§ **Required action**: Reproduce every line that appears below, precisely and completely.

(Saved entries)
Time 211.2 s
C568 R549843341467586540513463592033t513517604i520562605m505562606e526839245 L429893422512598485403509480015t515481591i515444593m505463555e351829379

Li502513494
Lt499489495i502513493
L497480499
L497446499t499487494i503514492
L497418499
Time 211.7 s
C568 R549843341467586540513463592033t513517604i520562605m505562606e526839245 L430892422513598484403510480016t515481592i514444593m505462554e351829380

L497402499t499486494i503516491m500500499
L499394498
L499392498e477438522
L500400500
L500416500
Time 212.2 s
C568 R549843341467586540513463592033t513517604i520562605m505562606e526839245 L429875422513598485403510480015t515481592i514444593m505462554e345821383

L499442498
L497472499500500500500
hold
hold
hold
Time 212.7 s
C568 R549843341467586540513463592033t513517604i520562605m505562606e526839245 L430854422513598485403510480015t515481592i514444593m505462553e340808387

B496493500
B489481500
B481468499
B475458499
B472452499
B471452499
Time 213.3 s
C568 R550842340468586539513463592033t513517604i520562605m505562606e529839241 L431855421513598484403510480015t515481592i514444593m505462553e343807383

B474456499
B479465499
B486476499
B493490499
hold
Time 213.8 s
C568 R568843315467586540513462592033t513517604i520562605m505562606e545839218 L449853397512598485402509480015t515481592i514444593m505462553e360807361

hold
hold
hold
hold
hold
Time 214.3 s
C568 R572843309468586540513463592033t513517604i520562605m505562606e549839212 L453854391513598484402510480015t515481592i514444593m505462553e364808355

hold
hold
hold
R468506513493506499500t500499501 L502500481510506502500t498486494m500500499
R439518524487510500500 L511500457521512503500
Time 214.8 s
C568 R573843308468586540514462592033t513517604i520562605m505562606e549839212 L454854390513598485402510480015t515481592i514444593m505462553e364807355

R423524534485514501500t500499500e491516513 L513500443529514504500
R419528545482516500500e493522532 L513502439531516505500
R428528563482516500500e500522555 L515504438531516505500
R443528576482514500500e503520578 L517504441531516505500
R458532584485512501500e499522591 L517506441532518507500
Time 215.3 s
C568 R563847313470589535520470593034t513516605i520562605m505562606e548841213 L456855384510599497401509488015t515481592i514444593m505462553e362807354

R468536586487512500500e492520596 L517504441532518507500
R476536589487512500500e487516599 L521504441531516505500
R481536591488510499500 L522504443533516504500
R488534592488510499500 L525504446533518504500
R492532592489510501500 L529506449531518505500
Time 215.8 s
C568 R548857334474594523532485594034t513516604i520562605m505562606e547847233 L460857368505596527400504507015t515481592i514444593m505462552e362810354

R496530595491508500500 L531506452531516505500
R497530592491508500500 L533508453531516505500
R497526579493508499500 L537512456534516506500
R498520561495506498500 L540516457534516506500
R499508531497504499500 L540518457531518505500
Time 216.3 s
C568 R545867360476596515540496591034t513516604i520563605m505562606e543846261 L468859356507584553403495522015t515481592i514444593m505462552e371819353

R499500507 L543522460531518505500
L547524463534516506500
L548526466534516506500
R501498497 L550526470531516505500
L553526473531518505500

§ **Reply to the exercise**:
Time 211.2 s
C568 R549843341467586540513463592033t513517604i520562605m505562606e526839245 L429893422512598485403509480015t515481591i515444593m505463555e351829379

Li502513494
Lt499489495i502513493
L497480499
L497446499t499487494i503514492
L497418499
Time 211.7 s
C568 R549843341467586540513463592033t513517604i520562605m505562606e526839245 L430892422513598484403510480016t515481592i514444593m505462554e351829380

L497402499t499486494i503516491m500500499
L499394498
L499392498e477438522
L500400500
L500416500
Time 212.2 s
C568 R549843341467586540513463592033t513517604i520562605m505562606e526839245 L429875422513598485403510480015t515481592i514444593m505462554e345821383

L499442498
L497472499500500500500
hold
hold
hold
Time 212.7 s
C568 R549843341467586540513463592033t513517604i520562605m505562606e526839245 L430854422513598485403510480015t515481592i514444593m505462553e340808387

B496493500
B489481500
B481468499
B475458499
B472452499
B471452499
Time 213.3 s
C568 R550842340468586539513463592033t513517604i520562605m505562606e529839241 L431855421513598484403510480015t515481592i514444593m505462553e343807383

B474456499
B479465499
B486476499
B493490499
hold
Time 213.8 s
C568 R568843315467586540513462592033t513517604i520562605m505562606e545839218 L449853397512598485402509480015t515481592i514444593m505462553e360807361

hold
hold
hold
hold
hold
Time 214.3 s
C568 R572843309468586540513463592033t513517604i520562605m505562606e549839212 L453854391513598484402510480015t515481592i514444593m505462553e364808355

hold
hold
hold
R468506513493506499500t500499501 L502500481510506502500t498486494m500500499
R439518524487510500500 L511500457521512503500
Time 214.8 s
C568 R573843308468586540514462592033t513517604i520562605m505562606e549839212 L454854390513598485402510480015t515481592i514444593m505462553e364807355

R423524534485514501500t500499500e491516513 L513500443529514504500
R419528545482516500500e493522532 L513502439531516505500
R428528563482516500500e500522555 L515504438531516505500
R443528576482514500500e503520578 L517504441531516505500
R458532584485512501500e499522591 L517506441532518507500
Time 215.3 s
C568 R563847313470589535520470593034t513516605i520562605m505562606e548841213 L456855384510599497401509488015t515481592i514444593m505462553e362807354

R468536586487512500500e492520596 L517504441532518507500
R476536589487512500500e487516599 L521504441531516505500
R481536591488510499500 L522504443533516504500
R488534592488510499500 L525504446533518504500
R492532592489510501500 L529506449531518505500
Time 215.8 s
C568 R548857334474594523532485594034t513516604i520562605m505562606e547847233 L460857368505596527400504507015t515481592i514444593m505462552e362810354

R496530595491508500500 L531506452531516505500
R497530592491508500500 L533508453531516505500
R497526579493508499500 L537512456534516506500
R498520561495506498500 L540516457534516506500
R499508531497504499500 L540518457531518505500
Time 216.3 s
C568 R545867360476596515540496591034t513516604i520563605m505562606e543846261 L468859356507584553403495522015t515481592i514444593m505462552e371819353

R499500507 L543522460531518505500
L547524463534516506500
L548526466534516506500
R501498497 L550526470531516505500
L553526473531518505500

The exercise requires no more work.